For difficult weeds, such as large thistles, an uncle used to go further, and INJECT herbicide with a syringe into the pith of the stalk.
Rhizomes or root-propagating species seem to be the worst to eradicate. Some grow in tall groves, such as sumac or stinging nettles, shading out the previous competition.
Others are trees, such as locust, which is also a legume, fixing nitrogen by aid of bacteria, so prospering where other plants lack nitrogen.
Black locust are particularly bad, since they're somewhat toxic to humans and ungulants (horses, domesticated cattle, some wildlife).
And some honey locust varieties that grow wild produce specialized branches with side "twigs" of up to 4" oriented-fiber sharp thorns. [URL]https://en.wikipedia.org/wiki/Honey_locust#/media/File:HoneyLocustThorn.JPG[/URL] (allegedly evolved as a defense against Pleistocene megafauna.) Repeated application of chain saws, brush mowers, and herbicides may work.
Herbicides diluted per package instructions may produce a reaction similar to irrigating with water.
Some farmers recommend making multiple axe-cuts in the top stump face to promote soaking-in of undiluted herbicide.
Lengthy soaking a stump in diesel fuel or furnace oil followed by ignition is said to work well too. (Although not to be considered during droughts;
underground roots may burn for days in dry sandy soil, and ignite nearby structures.)
Locust makes excellent firewood, better than oak. The wikipedia article claims use of the thorns as NAILS.

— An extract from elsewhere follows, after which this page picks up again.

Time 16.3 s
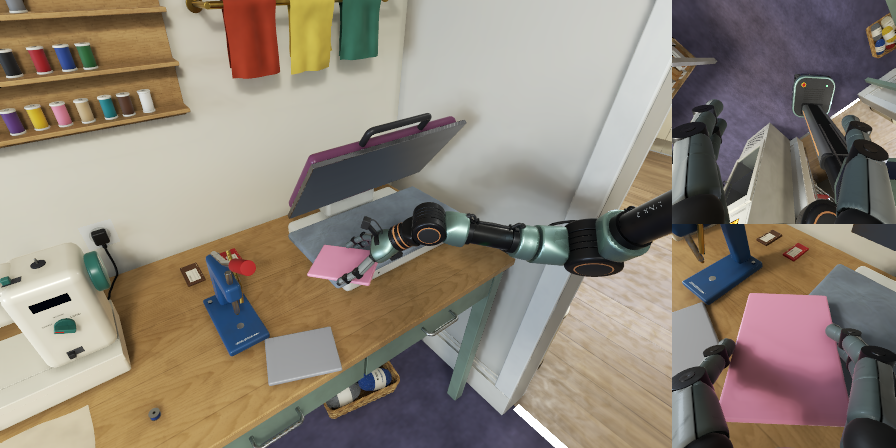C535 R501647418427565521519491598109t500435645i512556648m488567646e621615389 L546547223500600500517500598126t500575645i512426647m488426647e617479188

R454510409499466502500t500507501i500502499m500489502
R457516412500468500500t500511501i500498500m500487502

Walnut is known for emitting juglone from its roots, even after it's killed.
It makes an area unfit for juglone-sensitive species continuing for several years after removal of the walnut tree. (Raspberries as I recall are sensitive.)
Walnut saplings are very hardy, and the saw or lopper will need to make regular visits. If they're small enough, removal whole is best.
Walnuts are enthusiastically spread by squirrels planting nuts in the shell, taken from on or beneath existing walnut trees in the neighborhood.

For the more common and easily controlled garden weeds, a neighbor recommends smothering weeds from the start by newspaper weighted with compost.
This would not work so well on some I see in my walks around the neighborhood. Don't know the species, but it sends up shoots through the asphalt paved town road surface, pushing up small chunks of asphalt out of its way or breaking the pavement near its edge. The road crew retaliates by mowing the roadside wider.

Long ago, I had a home in Madison WI, and along the back fence raspberries grew. Adjacent neighbors also had them. After several years, the neighbors on the other side of the fence gave up on their back-fence flower garden that was constantly being invaded by raspberries both above ground and below, from 3 adjacent lots.

Dr Sardonicus 2021-05-17 19:26

[QUOTE=kriesel;578593]For difficult weeds, such as large thistles, an uncle used to go further, and INJECT herbicide with a syringe into the pith of the stalk.
<snip>[/quote]
Injecting herbicide is a useful method. It reduces the risk to other plants, especially with glyphosate, which is effectively sequestered by clay particles in soil.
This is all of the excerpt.